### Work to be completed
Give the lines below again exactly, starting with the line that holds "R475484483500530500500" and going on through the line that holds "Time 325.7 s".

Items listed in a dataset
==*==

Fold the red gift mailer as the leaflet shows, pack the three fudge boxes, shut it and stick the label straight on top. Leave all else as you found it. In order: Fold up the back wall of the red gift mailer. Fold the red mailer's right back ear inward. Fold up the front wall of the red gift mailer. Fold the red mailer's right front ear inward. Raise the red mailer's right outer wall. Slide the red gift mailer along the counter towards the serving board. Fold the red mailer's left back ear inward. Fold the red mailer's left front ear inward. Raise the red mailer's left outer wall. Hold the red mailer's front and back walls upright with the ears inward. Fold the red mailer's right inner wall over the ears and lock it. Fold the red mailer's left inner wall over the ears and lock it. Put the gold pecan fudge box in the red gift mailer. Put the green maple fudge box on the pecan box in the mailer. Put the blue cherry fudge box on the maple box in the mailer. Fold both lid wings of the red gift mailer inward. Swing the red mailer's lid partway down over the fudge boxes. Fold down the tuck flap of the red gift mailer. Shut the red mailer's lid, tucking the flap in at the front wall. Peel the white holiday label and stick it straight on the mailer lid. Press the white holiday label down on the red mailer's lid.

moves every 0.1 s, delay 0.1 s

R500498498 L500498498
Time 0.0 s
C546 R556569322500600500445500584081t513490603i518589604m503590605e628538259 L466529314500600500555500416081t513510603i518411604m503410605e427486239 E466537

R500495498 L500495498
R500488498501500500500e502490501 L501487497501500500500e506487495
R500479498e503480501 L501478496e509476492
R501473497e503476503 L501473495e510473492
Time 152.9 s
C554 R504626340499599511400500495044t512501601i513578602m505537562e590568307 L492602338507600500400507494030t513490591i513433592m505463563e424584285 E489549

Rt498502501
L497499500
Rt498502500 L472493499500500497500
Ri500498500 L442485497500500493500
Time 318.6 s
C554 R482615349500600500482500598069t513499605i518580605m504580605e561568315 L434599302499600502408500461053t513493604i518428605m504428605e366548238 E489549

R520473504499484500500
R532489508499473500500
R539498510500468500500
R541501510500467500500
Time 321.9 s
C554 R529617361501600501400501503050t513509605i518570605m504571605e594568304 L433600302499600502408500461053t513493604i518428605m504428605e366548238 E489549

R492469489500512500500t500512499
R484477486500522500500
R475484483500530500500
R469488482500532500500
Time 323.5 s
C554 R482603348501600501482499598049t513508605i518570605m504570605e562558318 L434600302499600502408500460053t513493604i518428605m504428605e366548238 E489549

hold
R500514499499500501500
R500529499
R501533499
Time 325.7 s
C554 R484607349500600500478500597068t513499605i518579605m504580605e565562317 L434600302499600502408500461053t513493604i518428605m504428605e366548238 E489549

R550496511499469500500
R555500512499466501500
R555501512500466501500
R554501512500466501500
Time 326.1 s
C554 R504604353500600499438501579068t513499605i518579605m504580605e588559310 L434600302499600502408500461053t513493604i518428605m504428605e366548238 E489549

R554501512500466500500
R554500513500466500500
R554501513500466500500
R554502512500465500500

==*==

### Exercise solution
R475484483500530500500
R469488482500532500500
Time 323.5 s
C554 R482603348501600501482499598049t513508605i518570605m504570605e562558318 L434600302499600502408500460053t513493604i518428605m504428605e366548238 E489549

hold
R500514499499500501500
R500529499
R501533499
Time 325.7 s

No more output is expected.